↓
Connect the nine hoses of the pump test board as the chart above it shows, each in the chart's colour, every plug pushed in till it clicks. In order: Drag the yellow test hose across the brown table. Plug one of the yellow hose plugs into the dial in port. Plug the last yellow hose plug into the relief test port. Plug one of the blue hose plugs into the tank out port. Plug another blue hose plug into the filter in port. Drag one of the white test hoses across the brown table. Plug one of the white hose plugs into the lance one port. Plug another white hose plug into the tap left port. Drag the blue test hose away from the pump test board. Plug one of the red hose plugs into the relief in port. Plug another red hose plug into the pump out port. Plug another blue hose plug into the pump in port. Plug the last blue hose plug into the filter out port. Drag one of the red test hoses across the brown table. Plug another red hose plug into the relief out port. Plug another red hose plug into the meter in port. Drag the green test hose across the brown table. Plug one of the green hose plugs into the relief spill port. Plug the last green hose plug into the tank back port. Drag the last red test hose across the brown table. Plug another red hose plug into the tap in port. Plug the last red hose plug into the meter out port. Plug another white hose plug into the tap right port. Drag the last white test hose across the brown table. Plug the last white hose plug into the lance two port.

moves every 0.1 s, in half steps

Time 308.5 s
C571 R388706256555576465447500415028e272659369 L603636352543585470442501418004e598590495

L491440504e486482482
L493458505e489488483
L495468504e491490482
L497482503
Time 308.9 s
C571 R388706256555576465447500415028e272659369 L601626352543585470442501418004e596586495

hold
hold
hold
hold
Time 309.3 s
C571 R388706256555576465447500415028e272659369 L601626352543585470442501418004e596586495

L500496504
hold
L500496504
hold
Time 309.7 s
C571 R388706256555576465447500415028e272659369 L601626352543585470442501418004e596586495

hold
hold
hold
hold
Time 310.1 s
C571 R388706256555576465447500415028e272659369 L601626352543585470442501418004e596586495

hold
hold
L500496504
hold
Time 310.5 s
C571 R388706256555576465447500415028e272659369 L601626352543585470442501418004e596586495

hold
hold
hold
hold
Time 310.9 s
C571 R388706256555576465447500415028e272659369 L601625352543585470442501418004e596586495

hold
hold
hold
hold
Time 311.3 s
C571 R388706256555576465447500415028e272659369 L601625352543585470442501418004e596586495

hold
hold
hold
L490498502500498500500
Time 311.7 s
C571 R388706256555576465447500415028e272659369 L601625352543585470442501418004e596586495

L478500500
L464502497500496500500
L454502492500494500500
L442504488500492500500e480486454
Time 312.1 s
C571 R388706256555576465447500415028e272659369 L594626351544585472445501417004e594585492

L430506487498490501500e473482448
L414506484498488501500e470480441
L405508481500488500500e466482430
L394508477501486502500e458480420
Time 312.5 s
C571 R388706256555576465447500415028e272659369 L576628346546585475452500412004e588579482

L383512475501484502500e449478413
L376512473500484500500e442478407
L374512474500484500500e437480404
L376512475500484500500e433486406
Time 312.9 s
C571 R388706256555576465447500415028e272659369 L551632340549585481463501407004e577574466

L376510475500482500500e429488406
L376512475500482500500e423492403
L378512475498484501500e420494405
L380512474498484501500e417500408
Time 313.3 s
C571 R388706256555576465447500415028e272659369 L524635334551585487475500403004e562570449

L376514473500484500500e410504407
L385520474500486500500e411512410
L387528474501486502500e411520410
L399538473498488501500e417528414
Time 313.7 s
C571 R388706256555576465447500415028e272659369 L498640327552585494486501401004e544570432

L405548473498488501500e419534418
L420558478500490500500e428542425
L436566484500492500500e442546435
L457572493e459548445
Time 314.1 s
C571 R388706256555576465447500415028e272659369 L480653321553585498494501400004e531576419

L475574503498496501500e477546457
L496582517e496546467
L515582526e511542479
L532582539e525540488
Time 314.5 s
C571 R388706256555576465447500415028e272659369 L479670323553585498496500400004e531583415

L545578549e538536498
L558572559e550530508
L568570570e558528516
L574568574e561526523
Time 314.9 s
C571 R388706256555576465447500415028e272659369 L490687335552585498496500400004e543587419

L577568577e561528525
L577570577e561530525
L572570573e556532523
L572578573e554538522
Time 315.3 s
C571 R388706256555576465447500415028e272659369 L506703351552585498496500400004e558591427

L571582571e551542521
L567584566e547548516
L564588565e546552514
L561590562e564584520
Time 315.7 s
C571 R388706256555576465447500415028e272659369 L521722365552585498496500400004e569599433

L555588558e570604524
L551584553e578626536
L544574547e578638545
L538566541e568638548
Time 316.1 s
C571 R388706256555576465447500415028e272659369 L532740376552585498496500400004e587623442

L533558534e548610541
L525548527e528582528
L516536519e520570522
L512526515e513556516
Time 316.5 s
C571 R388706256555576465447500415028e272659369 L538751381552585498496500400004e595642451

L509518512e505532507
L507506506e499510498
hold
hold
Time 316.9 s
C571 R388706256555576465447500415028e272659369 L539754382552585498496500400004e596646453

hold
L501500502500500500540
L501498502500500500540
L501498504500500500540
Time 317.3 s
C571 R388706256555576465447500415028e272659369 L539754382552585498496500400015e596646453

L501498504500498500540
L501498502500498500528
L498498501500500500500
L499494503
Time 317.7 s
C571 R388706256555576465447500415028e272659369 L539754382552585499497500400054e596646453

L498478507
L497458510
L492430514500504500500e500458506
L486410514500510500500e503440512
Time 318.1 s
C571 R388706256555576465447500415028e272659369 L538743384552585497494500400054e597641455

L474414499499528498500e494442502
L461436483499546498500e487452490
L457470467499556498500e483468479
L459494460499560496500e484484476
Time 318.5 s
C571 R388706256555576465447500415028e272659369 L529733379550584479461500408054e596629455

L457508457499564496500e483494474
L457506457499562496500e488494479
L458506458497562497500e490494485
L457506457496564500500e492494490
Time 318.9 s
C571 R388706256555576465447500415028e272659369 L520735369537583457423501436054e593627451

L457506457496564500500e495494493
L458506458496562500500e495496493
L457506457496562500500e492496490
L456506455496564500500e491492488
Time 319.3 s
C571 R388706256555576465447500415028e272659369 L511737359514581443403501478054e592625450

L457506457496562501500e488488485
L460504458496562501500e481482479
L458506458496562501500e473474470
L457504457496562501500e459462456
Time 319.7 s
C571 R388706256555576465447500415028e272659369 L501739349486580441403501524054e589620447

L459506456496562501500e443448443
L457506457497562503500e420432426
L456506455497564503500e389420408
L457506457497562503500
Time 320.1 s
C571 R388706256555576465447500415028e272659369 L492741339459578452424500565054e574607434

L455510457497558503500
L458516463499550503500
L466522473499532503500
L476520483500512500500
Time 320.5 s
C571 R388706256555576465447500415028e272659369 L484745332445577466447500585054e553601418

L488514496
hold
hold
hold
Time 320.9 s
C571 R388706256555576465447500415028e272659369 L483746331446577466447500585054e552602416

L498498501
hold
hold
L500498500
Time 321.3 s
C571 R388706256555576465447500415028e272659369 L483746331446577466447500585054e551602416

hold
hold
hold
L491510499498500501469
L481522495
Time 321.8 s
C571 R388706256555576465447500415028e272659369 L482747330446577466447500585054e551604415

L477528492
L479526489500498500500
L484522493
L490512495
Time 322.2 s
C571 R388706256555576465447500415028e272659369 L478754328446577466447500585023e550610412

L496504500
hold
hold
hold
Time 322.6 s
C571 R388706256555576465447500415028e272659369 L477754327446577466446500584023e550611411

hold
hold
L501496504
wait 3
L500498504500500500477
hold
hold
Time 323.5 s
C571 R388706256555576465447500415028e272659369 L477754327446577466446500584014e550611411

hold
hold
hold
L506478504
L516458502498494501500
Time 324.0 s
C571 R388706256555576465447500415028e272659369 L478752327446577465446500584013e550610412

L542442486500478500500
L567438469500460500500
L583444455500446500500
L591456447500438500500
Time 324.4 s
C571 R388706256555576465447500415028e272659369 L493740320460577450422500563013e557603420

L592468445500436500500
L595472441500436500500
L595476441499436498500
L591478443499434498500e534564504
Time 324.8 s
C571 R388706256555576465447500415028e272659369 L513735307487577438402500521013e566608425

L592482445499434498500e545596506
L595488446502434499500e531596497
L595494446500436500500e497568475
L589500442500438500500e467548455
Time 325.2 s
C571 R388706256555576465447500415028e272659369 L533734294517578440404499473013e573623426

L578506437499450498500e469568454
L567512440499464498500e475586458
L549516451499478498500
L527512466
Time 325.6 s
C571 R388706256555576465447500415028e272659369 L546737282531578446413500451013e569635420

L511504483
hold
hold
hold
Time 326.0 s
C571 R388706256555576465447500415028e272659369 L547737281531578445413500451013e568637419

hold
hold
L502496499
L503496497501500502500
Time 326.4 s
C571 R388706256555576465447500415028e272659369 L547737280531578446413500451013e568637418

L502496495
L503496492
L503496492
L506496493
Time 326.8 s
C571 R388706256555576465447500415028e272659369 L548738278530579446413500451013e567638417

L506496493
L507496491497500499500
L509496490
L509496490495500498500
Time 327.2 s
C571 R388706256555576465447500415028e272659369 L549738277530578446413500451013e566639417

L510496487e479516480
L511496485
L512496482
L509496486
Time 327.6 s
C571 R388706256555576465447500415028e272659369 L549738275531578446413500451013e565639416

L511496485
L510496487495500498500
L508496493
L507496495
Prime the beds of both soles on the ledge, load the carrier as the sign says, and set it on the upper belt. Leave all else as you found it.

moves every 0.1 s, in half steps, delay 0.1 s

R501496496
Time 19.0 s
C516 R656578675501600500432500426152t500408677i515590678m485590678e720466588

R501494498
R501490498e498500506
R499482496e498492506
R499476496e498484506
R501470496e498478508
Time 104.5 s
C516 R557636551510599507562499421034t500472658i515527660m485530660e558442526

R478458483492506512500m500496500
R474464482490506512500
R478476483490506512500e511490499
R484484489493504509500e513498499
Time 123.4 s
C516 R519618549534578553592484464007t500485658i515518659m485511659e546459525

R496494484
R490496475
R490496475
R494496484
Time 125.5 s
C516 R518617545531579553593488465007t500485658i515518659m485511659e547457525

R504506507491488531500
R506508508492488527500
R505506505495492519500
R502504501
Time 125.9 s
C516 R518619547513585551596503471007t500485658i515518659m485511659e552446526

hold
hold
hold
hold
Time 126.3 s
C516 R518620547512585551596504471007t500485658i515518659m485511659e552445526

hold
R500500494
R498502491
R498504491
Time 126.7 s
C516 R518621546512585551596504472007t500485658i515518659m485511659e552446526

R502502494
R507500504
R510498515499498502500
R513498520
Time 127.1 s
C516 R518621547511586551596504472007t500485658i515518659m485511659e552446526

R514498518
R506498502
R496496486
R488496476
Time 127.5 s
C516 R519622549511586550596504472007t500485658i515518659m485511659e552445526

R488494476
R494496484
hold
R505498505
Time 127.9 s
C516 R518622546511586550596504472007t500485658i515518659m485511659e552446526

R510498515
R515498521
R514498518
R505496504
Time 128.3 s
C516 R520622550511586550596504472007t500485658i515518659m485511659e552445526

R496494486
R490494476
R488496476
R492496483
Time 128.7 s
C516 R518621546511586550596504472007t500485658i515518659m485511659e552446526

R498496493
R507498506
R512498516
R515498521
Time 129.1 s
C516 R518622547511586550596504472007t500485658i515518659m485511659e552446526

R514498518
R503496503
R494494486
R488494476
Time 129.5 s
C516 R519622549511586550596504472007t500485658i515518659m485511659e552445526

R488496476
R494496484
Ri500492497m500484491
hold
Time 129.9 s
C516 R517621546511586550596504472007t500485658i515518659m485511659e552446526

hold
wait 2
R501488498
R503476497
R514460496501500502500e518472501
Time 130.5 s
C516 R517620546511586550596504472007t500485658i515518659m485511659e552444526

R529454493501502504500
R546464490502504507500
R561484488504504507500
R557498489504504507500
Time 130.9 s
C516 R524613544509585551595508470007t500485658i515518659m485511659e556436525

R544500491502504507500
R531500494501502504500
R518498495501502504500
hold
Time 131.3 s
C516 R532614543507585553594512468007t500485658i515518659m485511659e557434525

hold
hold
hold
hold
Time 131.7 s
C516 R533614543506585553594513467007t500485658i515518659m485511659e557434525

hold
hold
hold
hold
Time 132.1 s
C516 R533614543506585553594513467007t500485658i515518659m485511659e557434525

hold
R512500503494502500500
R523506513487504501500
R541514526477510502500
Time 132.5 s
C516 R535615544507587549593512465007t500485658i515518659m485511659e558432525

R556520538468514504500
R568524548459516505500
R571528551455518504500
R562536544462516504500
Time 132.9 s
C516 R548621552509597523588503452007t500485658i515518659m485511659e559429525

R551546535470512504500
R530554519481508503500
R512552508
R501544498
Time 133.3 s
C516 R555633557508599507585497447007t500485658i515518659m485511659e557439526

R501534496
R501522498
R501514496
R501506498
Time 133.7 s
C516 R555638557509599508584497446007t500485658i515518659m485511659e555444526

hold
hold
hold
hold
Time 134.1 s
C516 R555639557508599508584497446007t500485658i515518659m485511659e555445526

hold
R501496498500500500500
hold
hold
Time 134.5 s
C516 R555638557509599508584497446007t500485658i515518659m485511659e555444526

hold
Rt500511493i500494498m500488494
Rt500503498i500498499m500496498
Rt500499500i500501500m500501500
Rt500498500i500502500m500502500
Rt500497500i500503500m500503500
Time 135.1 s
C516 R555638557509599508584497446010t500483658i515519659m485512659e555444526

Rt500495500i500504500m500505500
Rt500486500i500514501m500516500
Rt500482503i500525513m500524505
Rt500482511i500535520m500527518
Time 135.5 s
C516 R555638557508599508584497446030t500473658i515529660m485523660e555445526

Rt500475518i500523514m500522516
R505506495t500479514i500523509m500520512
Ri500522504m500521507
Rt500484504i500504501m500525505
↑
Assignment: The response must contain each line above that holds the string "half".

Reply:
moves every 0.1 s, in half steps
moves every 0.1 s, in half steps, delay 0.1 s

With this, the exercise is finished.